Purpose: To compare moderate and advanced glaucoma patients in Ghana.
Methods: A retrospective cross-sectional study of 164 patients with primary open-angle glaucoma (POAG) were separated into moderate and advanced glaucoma groups. Definitions of moderate and advanced POAG were derived from International Geographical and Epidemiologic Ophthalmology criteria and included clinical assessment of optic disc atrophy and Humphrey automated perimetry. Data were collected at the patient's first visit prior to initiation of therapy. Eligible POAG patients included those ≥30 years old with reliable Humphrey visual field (HVF) results, no past POAG diagnosis, treatment, or evidence of a secondary cause for glaucoma. Main outcome measures included comparisons of intraocular pressure (IOP), cup-to-disk ratio (CDR), best corrected visual acuity (VA), age, Humphrey mean deviation (MD), and pattern standard deviation (PSD).

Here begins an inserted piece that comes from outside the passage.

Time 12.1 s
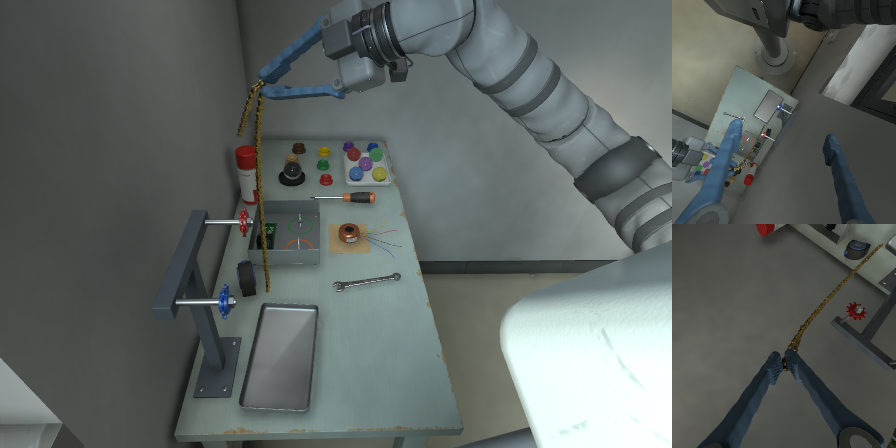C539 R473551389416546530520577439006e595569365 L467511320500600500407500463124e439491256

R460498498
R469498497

Results: Of 164 charts reviewed, 90 (54.9%) advanced and 74 (45.1%) moderate POAG patients were compared. Mean age was 59.36 versus 55.53 years, respectively. Significant differences in IOP, CDR, CDR asymmetry, and HVF results were described. IOP > 30 mmHg was associated with CDR >0.7 and MD greater than -12 dB in both eyes.
Conclusion: Significant differences were found between IOP, CDR, MD and PSD values. HVF is predictive of pretreated IOP, CDR, and severity of POAG and it is strongly encouraged as part of the standard glaucoma work up in all Ghanaian patients.